Es entonces cuando asistimos al verdadero drama, al sufrimiento y el dolor al que se enfrenta el libro de poemas y el porqué de su título: “Nace y la recibes en tus brazos. / Los miedos se desvanecen / cuando te comunican que todo está bien, / que no le falta ni un solo dedito, que responde a cada estímulo /…/ Estabas preparada para toda inclemencia, pero NO para el quebranto de su mente: / el arrebato, el trastorno, el abandono, / el rechazo, la autolesión, la soledad de / la PLANTA TERCERA y sus erráticos transeúntes. // Y me dices mirando al suelo: // En los alrededores del hospital / podría pasar por una más / si no me delataran mis zapatos sin cordones” (Zapatos sin cordones). Los poemas siguientes acompañarán la voz protagonismo en su sufrimiento y sus dudas: “Después, el futuro y el miedo a la pérdida, / a no permanecer, aunque se en el bolsillo / de quienes alguna vez te han amado” (El refugio); “Un viaje de ida y vuelta. / NO pertenecer y pertenecer. / No querer saber / dónde acabarán tus cenizas” (Viaje de ida y vuelta). Son detalles muy significativos, muy reveladores de la soledad y la congoja: “Me sorprendía la sonoridad de las palabras / y la gramática reveladora de las frases” (Envasado al vacío); “Es insoportable / la oquedad de ser piedra, / la ausencia del húmedo musgo / que me cubra en los largos días / de intemperie” (Piedra). En estos poemas llega el brutal Amar el miedo.

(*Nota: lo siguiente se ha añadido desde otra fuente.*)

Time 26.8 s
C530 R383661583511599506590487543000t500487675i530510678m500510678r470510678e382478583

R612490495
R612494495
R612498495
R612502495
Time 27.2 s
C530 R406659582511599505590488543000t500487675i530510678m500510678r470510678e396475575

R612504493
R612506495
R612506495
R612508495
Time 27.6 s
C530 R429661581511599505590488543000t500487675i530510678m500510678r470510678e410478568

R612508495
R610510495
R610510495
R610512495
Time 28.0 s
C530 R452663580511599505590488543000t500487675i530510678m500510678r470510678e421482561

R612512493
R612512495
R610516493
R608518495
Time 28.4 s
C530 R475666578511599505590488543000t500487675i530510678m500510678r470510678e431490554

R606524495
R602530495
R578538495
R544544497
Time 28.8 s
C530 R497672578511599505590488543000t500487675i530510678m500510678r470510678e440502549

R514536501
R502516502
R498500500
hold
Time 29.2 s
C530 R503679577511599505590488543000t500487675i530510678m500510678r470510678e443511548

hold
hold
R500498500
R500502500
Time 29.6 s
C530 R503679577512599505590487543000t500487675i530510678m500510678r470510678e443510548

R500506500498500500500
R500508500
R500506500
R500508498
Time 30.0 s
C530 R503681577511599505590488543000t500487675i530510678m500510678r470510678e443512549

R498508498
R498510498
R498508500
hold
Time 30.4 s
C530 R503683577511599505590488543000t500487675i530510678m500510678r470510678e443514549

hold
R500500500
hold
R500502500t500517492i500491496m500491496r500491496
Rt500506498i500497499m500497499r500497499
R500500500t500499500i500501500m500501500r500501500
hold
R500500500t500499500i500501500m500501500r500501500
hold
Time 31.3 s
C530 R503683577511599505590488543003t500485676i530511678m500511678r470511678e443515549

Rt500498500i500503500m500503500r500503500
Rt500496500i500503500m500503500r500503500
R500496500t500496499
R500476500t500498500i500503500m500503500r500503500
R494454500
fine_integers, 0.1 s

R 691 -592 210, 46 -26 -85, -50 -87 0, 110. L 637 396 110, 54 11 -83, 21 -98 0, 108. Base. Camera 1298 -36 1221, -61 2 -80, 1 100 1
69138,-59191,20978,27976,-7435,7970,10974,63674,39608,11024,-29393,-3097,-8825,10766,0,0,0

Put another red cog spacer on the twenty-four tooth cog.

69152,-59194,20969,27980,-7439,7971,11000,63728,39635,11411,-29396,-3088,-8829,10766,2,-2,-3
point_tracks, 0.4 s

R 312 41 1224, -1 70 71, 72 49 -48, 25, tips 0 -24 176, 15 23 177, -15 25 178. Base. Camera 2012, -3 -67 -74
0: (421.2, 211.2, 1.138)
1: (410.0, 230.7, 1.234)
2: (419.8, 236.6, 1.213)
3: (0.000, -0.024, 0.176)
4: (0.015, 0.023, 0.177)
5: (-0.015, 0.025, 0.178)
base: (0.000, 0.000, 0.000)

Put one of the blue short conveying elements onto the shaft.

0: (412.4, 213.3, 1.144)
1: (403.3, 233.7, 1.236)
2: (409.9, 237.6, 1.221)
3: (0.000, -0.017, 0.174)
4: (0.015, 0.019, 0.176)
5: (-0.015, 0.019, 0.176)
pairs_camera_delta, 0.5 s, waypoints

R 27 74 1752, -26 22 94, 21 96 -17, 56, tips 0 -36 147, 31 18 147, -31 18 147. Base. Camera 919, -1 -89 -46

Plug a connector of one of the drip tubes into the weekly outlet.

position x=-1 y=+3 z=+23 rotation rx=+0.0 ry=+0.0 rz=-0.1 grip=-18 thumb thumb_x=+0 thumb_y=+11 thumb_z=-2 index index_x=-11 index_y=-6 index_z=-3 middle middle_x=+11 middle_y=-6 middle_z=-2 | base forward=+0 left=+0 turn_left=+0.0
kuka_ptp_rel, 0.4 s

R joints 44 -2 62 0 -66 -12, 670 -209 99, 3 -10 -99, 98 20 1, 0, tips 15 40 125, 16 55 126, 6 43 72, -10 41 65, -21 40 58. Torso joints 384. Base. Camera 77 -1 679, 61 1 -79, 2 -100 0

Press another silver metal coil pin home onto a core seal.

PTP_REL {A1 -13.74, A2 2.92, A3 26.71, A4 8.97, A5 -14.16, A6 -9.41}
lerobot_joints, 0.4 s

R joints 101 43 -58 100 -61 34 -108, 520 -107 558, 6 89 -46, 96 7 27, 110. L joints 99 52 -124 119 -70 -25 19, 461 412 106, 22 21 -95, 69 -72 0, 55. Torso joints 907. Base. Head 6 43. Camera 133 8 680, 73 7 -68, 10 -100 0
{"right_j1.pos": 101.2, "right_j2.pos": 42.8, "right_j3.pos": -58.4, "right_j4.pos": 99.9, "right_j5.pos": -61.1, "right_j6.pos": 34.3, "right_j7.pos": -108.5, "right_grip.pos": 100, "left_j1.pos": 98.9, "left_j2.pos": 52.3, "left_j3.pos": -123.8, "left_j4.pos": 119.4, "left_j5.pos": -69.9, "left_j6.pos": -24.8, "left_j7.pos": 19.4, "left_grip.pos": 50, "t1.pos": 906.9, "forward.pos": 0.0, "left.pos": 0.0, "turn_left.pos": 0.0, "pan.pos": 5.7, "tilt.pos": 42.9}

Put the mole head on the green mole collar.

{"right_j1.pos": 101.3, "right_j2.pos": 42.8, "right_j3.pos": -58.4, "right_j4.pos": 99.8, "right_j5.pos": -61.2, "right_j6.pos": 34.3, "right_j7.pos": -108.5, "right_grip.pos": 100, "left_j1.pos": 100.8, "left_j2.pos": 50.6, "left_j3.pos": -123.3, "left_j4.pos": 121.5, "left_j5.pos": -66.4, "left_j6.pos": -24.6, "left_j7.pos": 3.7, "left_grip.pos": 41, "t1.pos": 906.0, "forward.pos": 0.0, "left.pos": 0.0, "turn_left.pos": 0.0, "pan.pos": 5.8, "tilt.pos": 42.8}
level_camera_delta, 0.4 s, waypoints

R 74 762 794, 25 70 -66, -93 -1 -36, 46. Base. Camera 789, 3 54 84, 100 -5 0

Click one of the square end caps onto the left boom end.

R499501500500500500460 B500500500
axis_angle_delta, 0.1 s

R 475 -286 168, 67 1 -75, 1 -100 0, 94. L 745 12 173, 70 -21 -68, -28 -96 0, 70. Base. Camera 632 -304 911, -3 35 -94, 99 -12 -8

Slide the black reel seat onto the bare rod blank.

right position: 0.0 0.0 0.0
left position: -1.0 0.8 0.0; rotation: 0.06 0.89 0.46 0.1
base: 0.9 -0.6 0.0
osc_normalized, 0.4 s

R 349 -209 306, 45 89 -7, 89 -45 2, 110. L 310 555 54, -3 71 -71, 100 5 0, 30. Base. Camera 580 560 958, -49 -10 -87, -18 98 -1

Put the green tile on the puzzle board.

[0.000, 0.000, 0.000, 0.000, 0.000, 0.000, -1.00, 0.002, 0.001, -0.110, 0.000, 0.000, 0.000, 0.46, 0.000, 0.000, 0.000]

Los espacios de la casa, de las calles, del hospital forjan un entramado casi claustrofóbico en los poemas: “Salto de la cama, visito tu habitación vacía / y hago acopio de esperanzas y flores. / Escupo demonios de pasta dentífrica / que desaparecen en remolinos / en el abismo del desagüe” (El rescate); “Las calles se reducen a un solo pasillo / esperando el rescate de los que te aman” (Tiempo regalado); “Decidme: // ¿Quién no se ha perdido alguna vez / entre las manzanas de una ciudad? / ¿Quién no se ha dejado llevar de la mano / de la zozobra y la inquietud?” (Elogio de nuestra locura). Y frente a ese espacio definido, el paso del tiempo, como una tortura y un presagio: “Temo que llegue el día / en el que tu recuerdo / sea una imagen con orla de espinas. /…/ Que te escurras de mi mano / y te precipites en el pozo / de los pensamientos oscuros / a tanta profundidad / que ni el eco de tu voz resuene, / ni tu llanto, / ni tus reproches, / ni tu perdón” (Olvido).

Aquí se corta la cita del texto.